Author: Nicola Twilley

Completed: Sept 2021

Overview: An interesting look at many different aspects of quarantine. I probably wouldn't have picked up this book (or heard about it) except that I listen to Nicola's podcast, Gastropod. It was fun to think that most of it was written before Sars-Cov-2 and the global lockdown it created. So much of what was discussed started as obscure knowledge when the experts were interviewed, but quickly became common knowledge as the pandemic progressed.

Highlights:

    • Skepticism about U.S. quarantine capabilities was, in fact, warranted: as cases of the virus began to grow in number, the nation’s permanent federal quarantine infrastructure consisted of just twenty inspection stations at international airports around the country and a brand-new, twenty-bed unit in Omaha, Nebraska. This, the nation’s only federal quarantine facility, barely opened in time for COVID-19: after a lengthy construction process, it became operational on January 29, 2020.

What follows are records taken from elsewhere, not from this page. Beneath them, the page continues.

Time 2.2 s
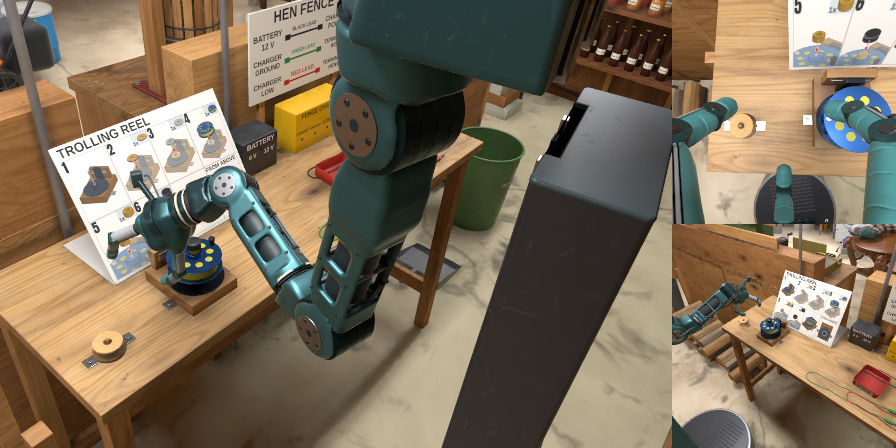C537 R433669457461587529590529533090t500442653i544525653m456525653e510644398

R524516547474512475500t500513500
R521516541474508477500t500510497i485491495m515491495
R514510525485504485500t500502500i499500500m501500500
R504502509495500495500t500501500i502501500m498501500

    • In Japan, so-called virus vigilantes took quarantine into their own hands, dumping thumbtacks on the street to pop the tires of potentially infected cyclists attempting to bike through neighborhoods where they didn’t belong, and scouring cities for cars with out-of-town registration details.

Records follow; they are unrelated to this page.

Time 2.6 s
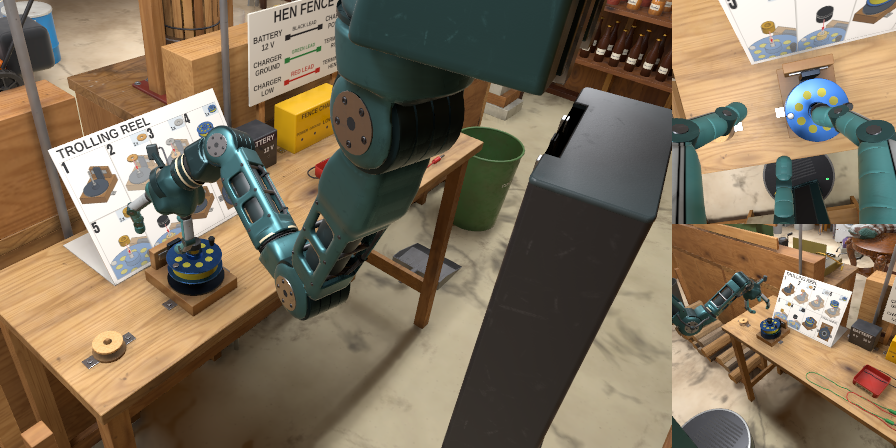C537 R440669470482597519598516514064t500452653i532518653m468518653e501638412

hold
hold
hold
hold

    • By the end of March 2020, a mere three weeks after King County health authorities painted over an Econo Lodge sign, fully 20 percent of the Earth’s population was living in a state of isolation or quarantine—an estimated 1.7 billion people. Within a week, that tally would more than double, with Agence France-Presse estimating that “half of humanity” was now undergoing some form of medical detention.

    • one of the primary ways that humans have responded to something we do not fully understand—whether that be the Black Death, Ebola, or, several years after our meeting, COVID-19—is to develop protocols and procedures, ritual behaviors whose performance reassures us as we encounter and attempt to triumph over the unknown. From scented herbs to hand sanitizer, and from Venetian lazarettos to high-level containment facilities, these measures curtail contact and constrain exposure, keeping an unfamiliar threat at bay.

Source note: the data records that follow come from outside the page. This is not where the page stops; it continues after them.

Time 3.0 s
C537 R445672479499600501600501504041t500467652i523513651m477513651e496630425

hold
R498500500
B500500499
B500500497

    • Asma goes on to suggest that what it means to be human is often defined by our degree of separation from what we think we are not. As part of the rich cycle of myths that developed after the death of Alexander the Great, one story of isolation stands out. “Alexander supposedly chased his foreign enemies through a mountain pass in the Caucasus region and then enclosed them behind unbreachable iron gates,” Asma writes. Beyond this wall was what Asma calls a “monster zone”—a “prison territory”—in which Gog and Magog, enigmatic creatures that play an almost Godzilla-like role in the biblical book of Revelation, were locked away in a realm of grotesquerie and violence. The Caucasus Mountains being the supposed site of origin of the Caucasian people—a pseudoscientific term used by white, Enlightenment-era Europeans to classify themselves in opposition to other races—it is striking that the story of these gates suggests that the very idea of the West required an act of isolation against a monstrous other that lurked somewhere in Eastern darkness.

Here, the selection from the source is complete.